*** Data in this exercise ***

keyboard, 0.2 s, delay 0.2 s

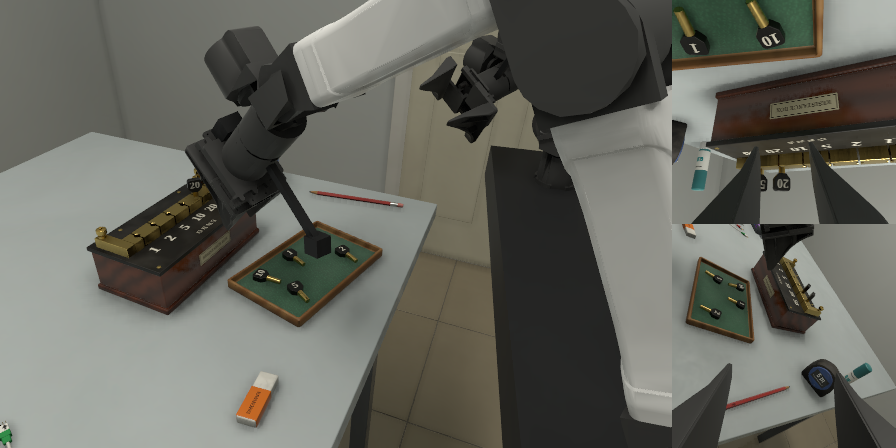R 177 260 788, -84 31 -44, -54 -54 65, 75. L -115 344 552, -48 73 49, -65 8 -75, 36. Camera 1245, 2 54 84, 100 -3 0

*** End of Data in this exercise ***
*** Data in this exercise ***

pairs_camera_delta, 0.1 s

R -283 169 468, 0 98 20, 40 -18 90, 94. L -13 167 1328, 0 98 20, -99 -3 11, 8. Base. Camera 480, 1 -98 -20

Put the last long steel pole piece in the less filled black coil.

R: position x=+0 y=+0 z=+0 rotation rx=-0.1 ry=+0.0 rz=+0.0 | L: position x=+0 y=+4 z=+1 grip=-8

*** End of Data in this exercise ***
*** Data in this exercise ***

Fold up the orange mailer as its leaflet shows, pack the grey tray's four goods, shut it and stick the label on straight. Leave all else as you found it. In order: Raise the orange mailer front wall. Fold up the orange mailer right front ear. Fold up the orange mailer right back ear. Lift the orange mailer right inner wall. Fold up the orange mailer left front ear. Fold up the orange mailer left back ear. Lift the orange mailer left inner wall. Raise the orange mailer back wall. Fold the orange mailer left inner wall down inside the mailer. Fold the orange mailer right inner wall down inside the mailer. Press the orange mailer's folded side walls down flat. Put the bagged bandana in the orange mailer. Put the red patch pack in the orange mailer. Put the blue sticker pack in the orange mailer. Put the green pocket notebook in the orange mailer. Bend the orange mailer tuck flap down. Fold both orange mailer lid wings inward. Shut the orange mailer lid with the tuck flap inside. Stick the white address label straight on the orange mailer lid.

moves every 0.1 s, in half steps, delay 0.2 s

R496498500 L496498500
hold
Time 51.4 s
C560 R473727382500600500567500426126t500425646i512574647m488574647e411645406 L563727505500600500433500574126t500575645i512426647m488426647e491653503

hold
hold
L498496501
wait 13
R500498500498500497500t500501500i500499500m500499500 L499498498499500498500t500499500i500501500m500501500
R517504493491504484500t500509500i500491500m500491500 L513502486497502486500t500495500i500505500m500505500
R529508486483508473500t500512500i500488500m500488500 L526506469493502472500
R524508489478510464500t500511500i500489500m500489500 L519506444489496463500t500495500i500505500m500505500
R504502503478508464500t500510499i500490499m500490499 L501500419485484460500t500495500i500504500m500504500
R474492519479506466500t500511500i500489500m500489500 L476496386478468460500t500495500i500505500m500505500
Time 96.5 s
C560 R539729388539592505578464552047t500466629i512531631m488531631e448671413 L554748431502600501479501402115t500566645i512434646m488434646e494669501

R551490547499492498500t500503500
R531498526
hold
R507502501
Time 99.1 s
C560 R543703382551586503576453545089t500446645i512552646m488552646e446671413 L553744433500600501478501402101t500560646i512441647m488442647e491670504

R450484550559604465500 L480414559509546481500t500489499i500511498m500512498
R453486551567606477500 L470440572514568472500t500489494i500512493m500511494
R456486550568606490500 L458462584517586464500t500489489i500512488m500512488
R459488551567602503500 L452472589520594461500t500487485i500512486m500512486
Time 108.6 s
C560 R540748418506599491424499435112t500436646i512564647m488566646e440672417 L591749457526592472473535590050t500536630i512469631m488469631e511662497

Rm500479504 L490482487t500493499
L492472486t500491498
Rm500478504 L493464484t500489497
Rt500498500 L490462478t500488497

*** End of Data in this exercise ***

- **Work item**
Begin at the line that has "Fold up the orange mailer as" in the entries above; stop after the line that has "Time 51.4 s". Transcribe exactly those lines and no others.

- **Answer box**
Fold up the orange mailer as its leaflet shows, pack the grey tray's four goods, shut it and stick the label on straight. Leave all else as you found it. In order: Raise the orange mailer front wall. Fold up the orange mailer right front ear. Fold up the orange mailer right back ear. Lift the orange mailer right inner wall. Fold up the orange mailer left front ear. Fold up the orange mailer left back ear. Lift the orange mailer left inner wall. Raise the orange mailer back wall. Fold the orange mailer left inner wall down inside the mailer. Fold the orange mailer right inner wall down inside the mailer. Press the orange mailer's folded side walls down flat. Put the bagged bandana in the orange mailer. Put the red patch pack in the orange mailer. Put the blue sticker pack in the orange mailer. Put the green pocket notebook in the orange mailer. Bend the orange mailer tuck flap down. Fold both orange mailer lid wings inward. Shut the orange mailer lid with the tuck flap inside. Stick the white address label straight on the orange mailer lid.

moves every 0.1 s, in half steps, delay 0.2 s

R496498500 L496498500
hold
Time 51.4 s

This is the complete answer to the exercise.